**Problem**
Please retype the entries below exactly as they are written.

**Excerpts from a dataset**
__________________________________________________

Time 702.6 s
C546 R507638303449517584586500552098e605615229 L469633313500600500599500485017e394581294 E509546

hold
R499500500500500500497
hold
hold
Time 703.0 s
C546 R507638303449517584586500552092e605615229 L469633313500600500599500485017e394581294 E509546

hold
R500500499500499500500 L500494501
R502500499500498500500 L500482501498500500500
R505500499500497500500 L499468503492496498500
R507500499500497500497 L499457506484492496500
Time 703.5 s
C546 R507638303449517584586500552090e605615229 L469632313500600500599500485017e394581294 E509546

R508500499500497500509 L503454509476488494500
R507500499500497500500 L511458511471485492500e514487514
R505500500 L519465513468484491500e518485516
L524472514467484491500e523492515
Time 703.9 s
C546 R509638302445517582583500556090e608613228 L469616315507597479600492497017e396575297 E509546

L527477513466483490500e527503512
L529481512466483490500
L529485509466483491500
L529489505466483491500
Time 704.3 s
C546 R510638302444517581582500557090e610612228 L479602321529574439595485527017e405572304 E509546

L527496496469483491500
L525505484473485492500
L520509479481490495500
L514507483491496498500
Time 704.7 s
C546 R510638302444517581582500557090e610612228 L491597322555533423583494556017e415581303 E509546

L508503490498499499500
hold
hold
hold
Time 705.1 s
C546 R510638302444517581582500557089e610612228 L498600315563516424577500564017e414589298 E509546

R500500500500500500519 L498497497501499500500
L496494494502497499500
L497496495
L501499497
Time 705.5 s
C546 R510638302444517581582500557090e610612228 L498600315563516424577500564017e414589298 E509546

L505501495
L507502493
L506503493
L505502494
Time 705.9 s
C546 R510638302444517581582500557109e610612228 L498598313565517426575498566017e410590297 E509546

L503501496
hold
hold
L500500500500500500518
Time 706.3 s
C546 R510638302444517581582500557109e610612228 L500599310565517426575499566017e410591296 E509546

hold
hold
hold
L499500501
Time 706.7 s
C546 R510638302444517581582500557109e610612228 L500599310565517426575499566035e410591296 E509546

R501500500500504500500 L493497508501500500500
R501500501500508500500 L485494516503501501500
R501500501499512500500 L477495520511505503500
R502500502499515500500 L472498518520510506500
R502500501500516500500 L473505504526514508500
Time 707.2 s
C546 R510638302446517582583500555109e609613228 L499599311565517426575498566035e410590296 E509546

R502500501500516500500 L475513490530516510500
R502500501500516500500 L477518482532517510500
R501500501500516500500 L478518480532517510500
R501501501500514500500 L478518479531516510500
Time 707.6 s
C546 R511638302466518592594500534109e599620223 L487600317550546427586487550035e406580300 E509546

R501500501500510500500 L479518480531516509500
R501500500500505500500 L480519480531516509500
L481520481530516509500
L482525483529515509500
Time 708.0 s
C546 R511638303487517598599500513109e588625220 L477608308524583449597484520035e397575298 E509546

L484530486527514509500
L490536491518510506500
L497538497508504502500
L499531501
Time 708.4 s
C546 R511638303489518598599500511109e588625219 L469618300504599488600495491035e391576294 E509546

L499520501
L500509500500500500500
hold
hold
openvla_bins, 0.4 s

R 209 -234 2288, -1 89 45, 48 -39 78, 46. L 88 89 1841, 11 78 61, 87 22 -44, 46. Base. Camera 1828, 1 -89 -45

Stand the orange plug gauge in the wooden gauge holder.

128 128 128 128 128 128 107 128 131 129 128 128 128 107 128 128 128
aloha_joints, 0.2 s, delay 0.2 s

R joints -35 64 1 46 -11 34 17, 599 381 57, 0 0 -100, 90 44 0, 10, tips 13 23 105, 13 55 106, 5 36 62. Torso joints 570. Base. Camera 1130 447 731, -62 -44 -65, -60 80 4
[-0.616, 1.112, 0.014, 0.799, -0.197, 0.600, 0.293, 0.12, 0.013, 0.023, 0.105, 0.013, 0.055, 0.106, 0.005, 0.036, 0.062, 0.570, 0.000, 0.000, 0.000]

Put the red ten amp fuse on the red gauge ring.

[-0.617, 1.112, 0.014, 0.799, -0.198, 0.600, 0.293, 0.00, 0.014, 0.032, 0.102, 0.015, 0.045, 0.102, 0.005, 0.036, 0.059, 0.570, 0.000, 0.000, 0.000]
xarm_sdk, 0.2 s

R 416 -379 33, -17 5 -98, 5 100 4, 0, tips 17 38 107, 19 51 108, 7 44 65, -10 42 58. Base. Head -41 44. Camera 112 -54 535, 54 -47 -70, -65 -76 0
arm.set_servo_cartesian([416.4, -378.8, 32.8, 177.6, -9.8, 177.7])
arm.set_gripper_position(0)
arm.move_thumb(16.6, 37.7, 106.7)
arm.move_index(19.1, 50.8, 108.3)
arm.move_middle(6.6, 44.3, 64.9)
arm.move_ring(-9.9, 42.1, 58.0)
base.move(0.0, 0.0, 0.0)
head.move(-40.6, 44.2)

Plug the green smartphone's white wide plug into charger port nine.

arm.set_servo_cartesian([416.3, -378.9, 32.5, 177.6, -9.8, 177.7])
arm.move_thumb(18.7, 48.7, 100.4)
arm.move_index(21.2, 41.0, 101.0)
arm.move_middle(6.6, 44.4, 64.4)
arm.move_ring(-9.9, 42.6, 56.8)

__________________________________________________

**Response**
Time 702.6 s
C546 R507638303449517584586500552098e605615229 L469633313500600500599500485017e394581294 E509546

hold
R499500500500500500497
hold
hold
Time 703.0 s
C546 R507638303449517584586500552092e605615229 L469633313500600500599500485017e394581294 E509546

hold
R500500499500499500500 L500494501
R502500499500498500500 L500482501498500500500
R505500499500497500500 L499468503492496498500
R507500499500497500497 L499457506484492496500
Time 703.5 s
C546 R507638303449517584586500552090e605615229 L469632313500600500599500485017e394581294 E509546

R508500499500497500509 L503454509476488494500
R507500499500497500500 L511458511471485492500e514487514
R505500500 L519465513468484491500e518485516
L524472514467484491500e523492515
Time 703.9 s
C546 R509638302445517582583500556090e608613228 L469616315507597479600492497017e396575297 E509546

L527477513466483490500e527503512
L529481512466483490500
L529485509466483491500
L529489505466483491500
Time 704.3 s
C546 R510638302444517581582500557090e610612228 L479602321529574439595485527017e405572304 E509546

L527496496469483491500
L525505484473485492500
L520509479481490495500
L514507483491496498500
Time 704.7 s
C546 R510638302444517581582500557090e610612228 L491597322555533423583494556017e415581303 E509546

L508503490498499499500
hold
hold
hold
Time 705.1 s
C546 R510638302444517581582500557089e610612228 L498600315563516424577500564017e414589298 E509546

R500500500500500500519 L498497497501499500500
L496494494502497499500
L497496495
L501499497
Time 705.5 s
C546 R510638302444517581582500557090e610612228 L498600315563516424577500564017e414589298 E509546

L505501495
L507502493
L506503493
L505502494
Time 705.9 s
C546 R510638302444517581582500557109e610612228 L498598313565517426575498566017e410590297 E509546

L503501496
hold
hold
L500500500500500500518
Time 706.3 s
C546 R510638302444517581582500557109e610612228 L500599310565517426575499566017e410591296 E509546

hold
hold
hold
L499500501
Time 706.7 s
C546 R510638302444517581582500557109e610612228 L500599310565517426575499566035e410591296 E509546

R501500500500504500500 L493497508501500500500
R501500501500508500500 L485494516503501501500
R501500501499512500500 L477495520511505503500
R502500502499515500500 L472498518520510506500
R502500501500516500500 L473505504526514508500
Time 707.2 s
C546 R510638302446517582583500555109e609613228 L499599311565517426575498566035e410590296 E509546

R502500501500516500500 L475513490530516510500
R502500501500516500500 L477518482532517510500
R501500501500516500500 L478518480532517510500
R501501501500514500500 L478518479531516510500
Time 707.6 s
C546 R511638302466518592594500534109e599620223 L487600317550546427586487550035e406580300 E509546

R501500501500510500500 L479518480531516509500
R501500500500505500500 L480519480531516509500
L481520481530516509500
L482525483529515509500
Time 708.0 s
C546 R511638303487517598599500513109e588625220 L477608308524583449597484520035e397575298 E509546

L484530486527514509500
L490536491518510506500
L497538497508504502500
L499531501
Time 708.4 s
C546 R511638303489518598599500511109e588625219 L469618300504599488600495491035e391576294 E509546

L499520501
L500509500500500500500
hold
hold
openvla_bins, 0.4 s

R 209 -234 2288, -1 89 45, 48 -39 78, 46. L 88 89 1841, 11 78 61, 87 22 -44, 46. Base. Camera 1828, 1 -89 -45

Stand the orange plug gauge in the wooden gauge holder.

128 128 128 128 128 128 107 128 131 129 128 128 128 107 128 128 128
aloha_joints, 0.2 s, delay 0.2 s

R joints -35 64 1 46 -11 34 17, 599 381 57, 0 0 -100, 90 44 0, 10, tips 13 23 105, 13 55 106, 5 36 62. Torso joints 570. Base. Camera 1130 447 731, -62 -44 -65, -60 80 4
[-0.616, 1.112, 0.014, 0.799, -0.197, 0.600, 0.293, 0.12, 0.013, 0.023, 0.105, 0.013, 0.055, 0.106, 0.005, 0.036, 0.062, 0.570, 0.000, 0.000, 0.000]

Put the red ten amp fuse on the red gauge ring.

[-0.617, 1.112, 0.014, 0.799, -0.198, 0.600, 0.293, 0.00, 0.014, 0.032, 0.102, 0.015, 0.045, 0.102, 0.005, 0.036, 0.059, 0.570, 0.000, 0.000, 0.000]
xarm_sdk, 0.2 s

R 416 -379 33, -17 5 -98, 5 100 4, 0, tips 17 38 107, 19 51 108, 7 44 65, -10 42 58. Base. Head -41 44. Camera 112 -54 535, 54 -47 -70, -65 -76 0
arm.set_servo_cartesian([416.4, -378.8, 32.8, 177.6, -9.8, 177.7])
arm.set_gripper_position(0)
arm.move_thumb(16.6, 37.7, 106.7)
arm.move_index(19.1, 50.8, 108.3)
arm.move_middle(6.6, 44.3, 64.9)
arm.move_ring(-9.9, 42.1, 58.0)
base.move(0.0, 0.0, 0.0)
head.move(-40.6, 44.2)

Plug the green smartphone's white wide plug into charger port nine.

arm.set_servo_cartesian([416.3, -378.9, 32.5, 177.6, -9.8, 177.7])
arm.move_thumb(18.7, 48.7, 100.4)
arm.move_index(21.2, 41.0, 101.0)
arm.move_middle(6.6, 44.4, 64.4)
arm.move_ring(-9.9, 42.6, 56.8)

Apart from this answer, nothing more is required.